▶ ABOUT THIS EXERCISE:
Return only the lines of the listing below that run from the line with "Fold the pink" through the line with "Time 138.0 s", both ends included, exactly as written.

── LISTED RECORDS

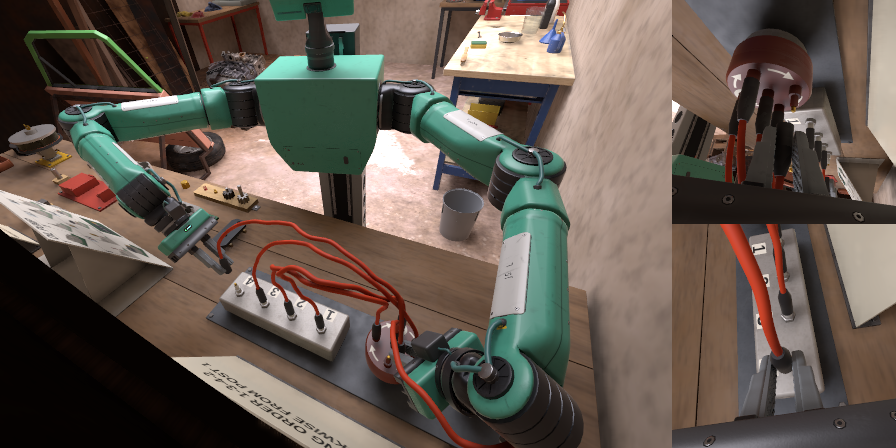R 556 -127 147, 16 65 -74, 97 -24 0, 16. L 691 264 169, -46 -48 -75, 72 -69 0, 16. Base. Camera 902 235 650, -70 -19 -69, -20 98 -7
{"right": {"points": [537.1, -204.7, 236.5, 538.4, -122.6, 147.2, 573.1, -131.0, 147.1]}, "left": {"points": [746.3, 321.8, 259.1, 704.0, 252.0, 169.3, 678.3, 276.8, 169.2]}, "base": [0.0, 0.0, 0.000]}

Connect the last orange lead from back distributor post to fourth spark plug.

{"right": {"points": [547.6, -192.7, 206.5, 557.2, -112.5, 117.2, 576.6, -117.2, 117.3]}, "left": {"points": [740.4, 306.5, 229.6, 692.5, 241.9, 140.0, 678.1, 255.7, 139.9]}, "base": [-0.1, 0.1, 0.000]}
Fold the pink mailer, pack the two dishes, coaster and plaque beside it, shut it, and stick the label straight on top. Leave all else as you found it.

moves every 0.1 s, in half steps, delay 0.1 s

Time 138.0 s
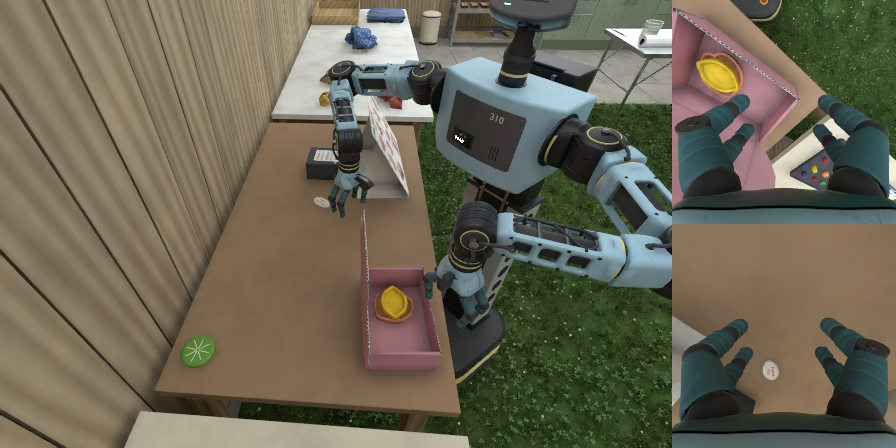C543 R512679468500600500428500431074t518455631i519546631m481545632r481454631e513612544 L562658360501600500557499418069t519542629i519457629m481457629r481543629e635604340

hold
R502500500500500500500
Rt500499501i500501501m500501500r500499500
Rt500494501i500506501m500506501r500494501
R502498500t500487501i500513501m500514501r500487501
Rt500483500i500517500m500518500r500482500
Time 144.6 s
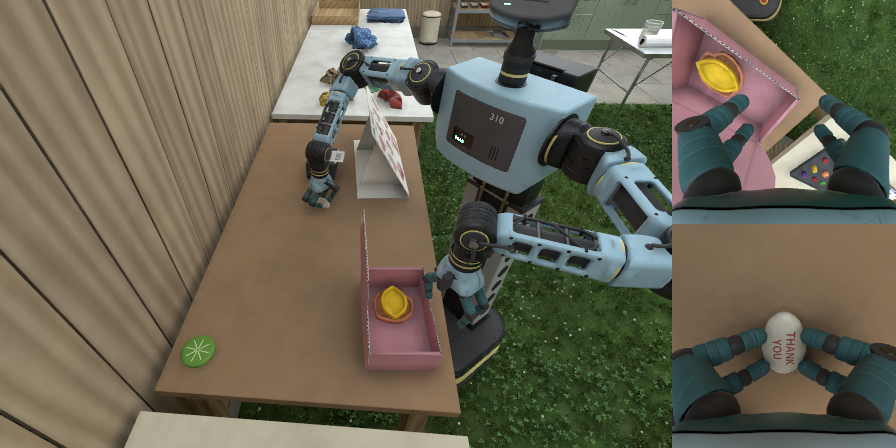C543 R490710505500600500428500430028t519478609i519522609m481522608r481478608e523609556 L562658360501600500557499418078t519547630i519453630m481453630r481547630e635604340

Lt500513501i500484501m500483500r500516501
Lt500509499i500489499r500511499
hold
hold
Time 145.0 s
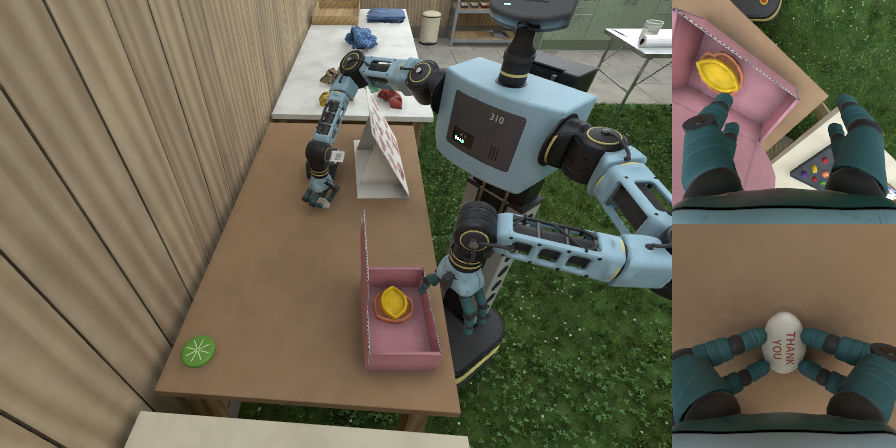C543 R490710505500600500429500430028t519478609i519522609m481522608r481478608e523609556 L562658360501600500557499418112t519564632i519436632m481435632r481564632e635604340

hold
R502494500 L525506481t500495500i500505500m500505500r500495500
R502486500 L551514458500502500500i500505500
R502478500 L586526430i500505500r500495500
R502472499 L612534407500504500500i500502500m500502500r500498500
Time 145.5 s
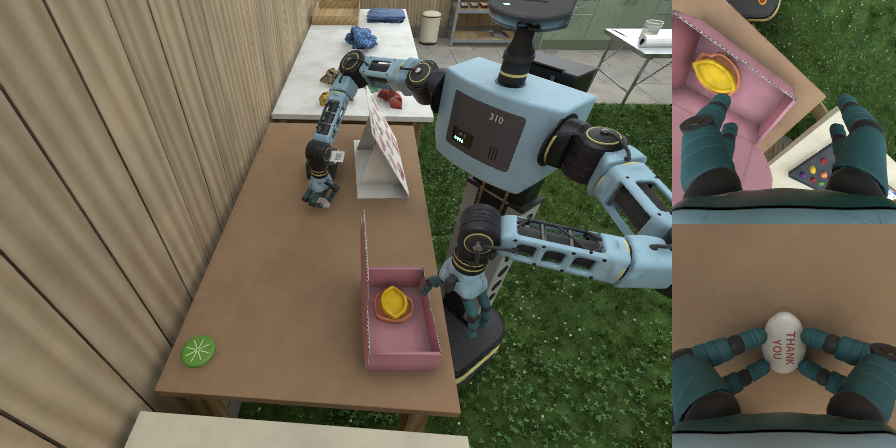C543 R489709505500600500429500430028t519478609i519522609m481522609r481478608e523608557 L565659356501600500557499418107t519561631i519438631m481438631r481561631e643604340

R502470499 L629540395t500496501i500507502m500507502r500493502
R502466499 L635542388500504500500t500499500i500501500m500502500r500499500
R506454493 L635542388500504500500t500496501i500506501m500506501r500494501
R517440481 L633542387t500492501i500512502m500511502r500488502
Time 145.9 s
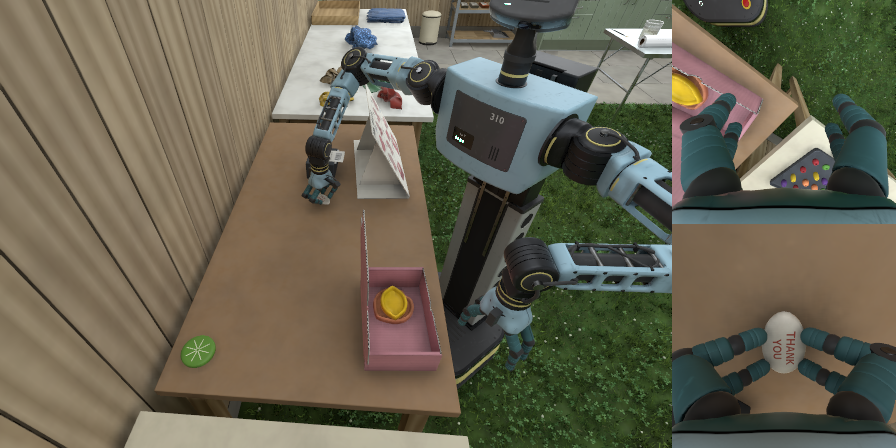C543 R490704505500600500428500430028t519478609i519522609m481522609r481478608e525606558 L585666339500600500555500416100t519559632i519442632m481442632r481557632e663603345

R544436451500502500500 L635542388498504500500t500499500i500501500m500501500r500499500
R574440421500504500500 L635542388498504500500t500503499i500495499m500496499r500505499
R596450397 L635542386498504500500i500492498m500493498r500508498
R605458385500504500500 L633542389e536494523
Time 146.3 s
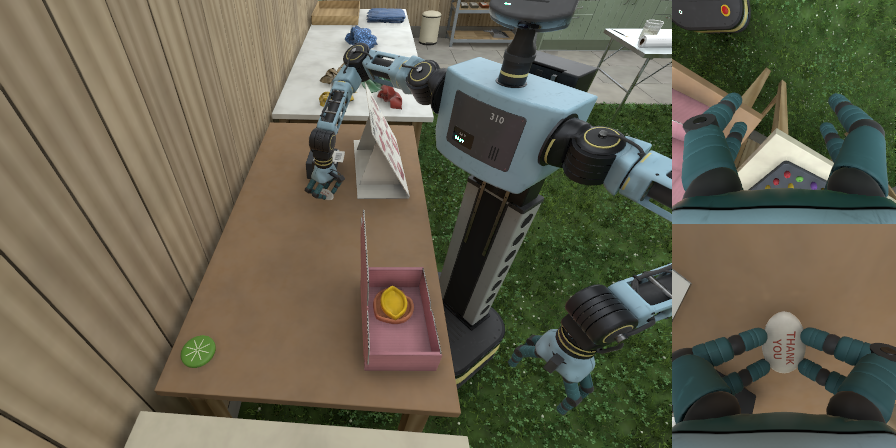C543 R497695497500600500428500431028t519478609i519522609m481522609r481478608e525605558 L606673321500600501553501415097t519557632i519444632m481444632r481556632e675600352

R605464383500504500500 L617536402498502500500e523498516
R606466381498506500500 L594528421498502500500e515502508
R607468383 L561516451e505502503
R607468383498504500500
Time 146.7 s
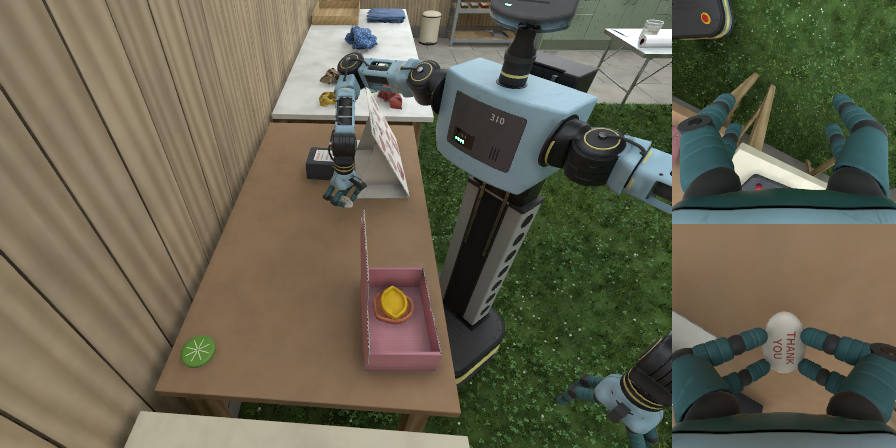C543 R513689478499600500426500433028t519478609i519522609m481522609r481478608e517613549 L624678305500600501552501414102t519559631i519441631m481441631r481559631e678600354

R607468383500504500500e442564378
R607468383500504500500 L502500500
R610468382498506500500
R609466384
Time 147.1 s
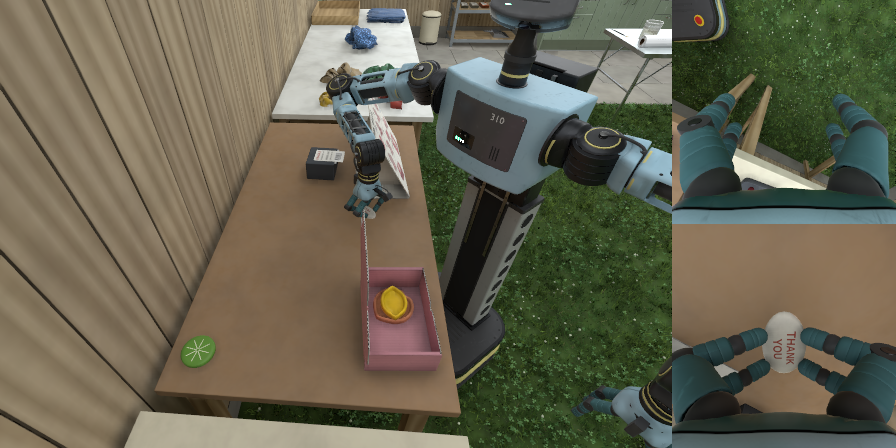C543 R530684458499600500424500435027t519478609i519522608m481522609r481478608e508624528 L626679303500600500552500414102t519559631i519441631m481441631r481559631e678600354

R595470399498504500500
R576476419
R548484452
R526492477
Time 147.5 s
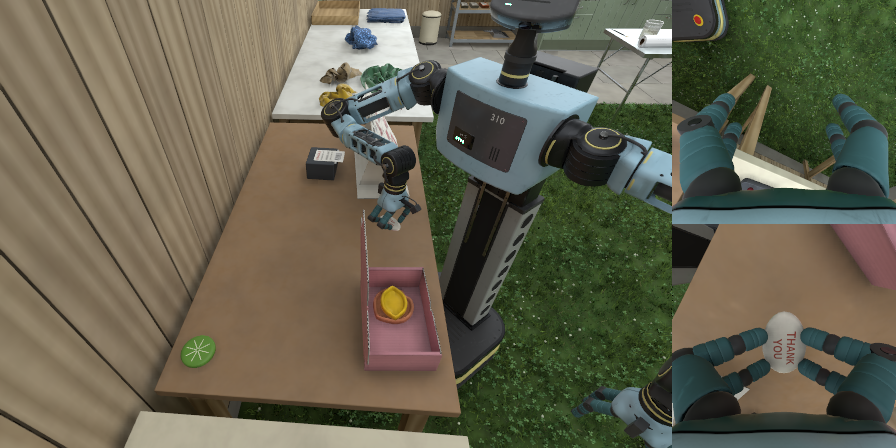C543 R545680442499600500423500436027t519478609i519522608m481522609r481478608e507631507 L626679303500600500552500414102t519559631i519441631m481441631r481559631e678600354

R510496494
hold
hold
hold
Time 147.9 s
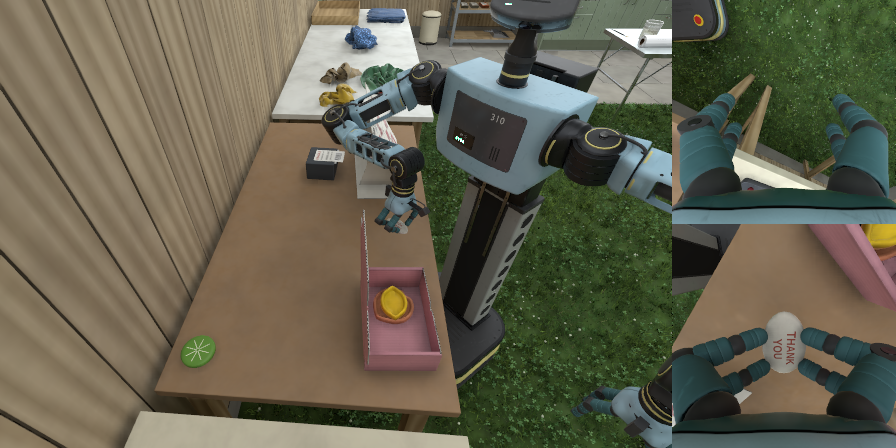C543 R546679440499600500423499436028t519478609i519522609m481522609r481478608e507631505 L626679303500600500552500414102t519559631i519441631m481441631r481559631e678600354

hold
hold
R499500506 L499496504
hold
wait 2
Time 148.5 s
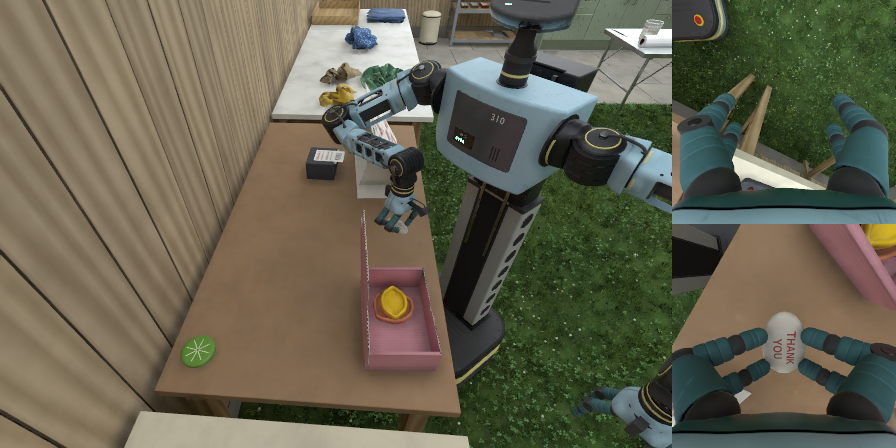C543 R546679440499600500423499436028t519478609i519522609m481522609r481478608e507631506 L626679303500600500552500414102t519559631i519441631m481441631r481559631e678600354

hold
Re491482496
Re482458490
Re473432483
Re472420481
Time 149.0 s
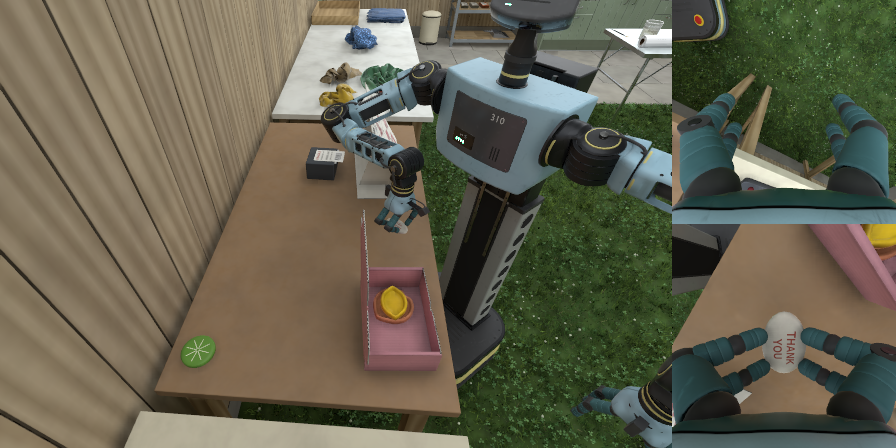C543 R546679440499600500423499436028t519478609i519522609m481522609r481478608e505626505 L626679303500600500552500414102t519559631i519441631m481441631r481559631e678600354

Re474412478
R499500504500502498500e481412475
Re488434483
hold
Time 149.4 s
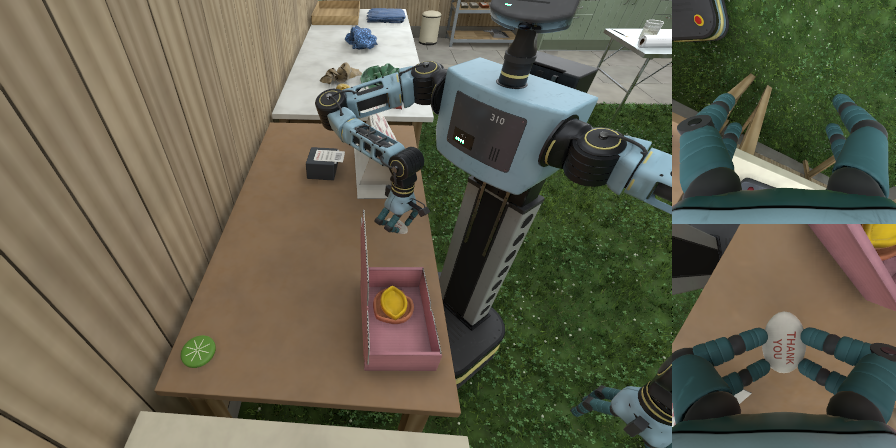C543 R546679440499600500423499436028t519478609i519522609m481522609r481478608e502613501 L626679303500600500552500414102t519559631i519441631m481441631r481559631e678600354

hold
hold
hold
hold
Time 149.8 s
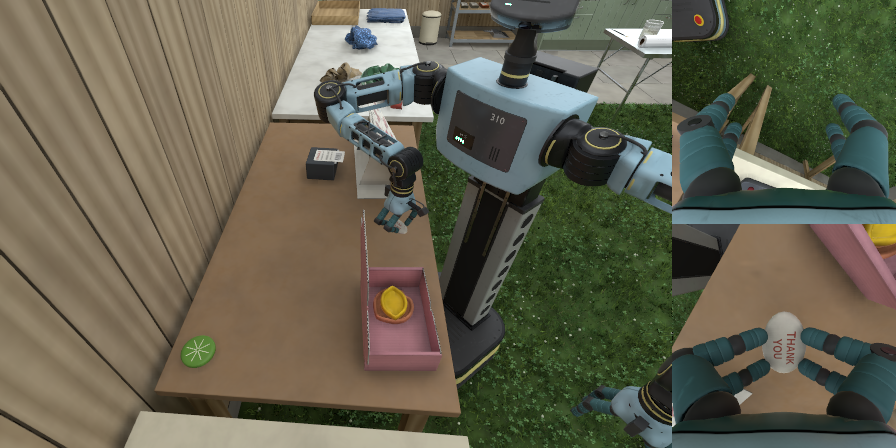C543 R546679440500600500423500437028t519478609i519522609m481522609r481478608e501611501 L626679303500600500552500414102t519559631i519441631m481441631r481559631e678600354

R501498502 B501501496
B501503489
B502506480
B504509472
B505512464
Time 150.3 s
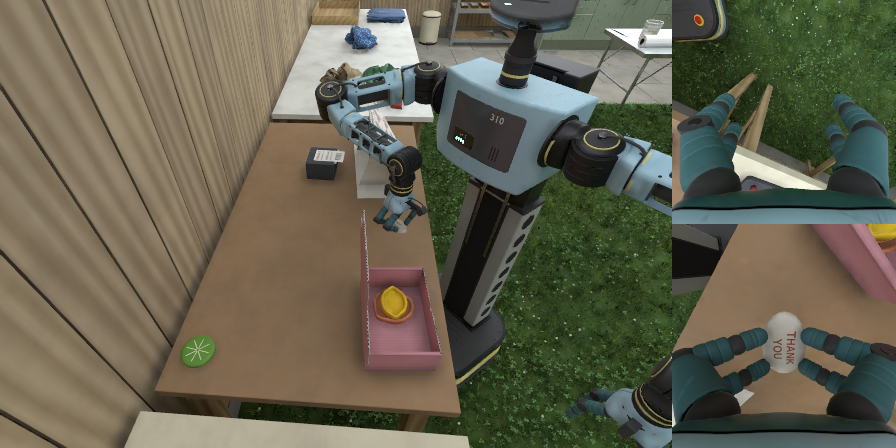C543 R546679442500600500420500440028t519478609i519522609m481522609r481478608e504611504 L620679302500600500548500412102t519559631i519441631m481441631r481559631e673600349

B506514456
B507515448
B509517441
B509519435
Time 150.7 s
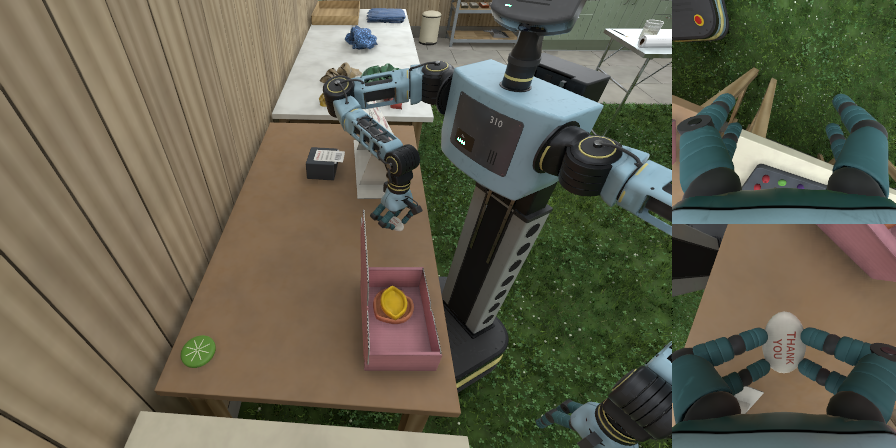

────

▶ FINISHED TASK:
Fold the pink mailer, pack the two dishes, coaster and plaque beside it, shut it, and stick the label straight on top. Leave all else as you found it.

moves every 0.1 s, in half steps, delay 0.1 s

Time 138.0 s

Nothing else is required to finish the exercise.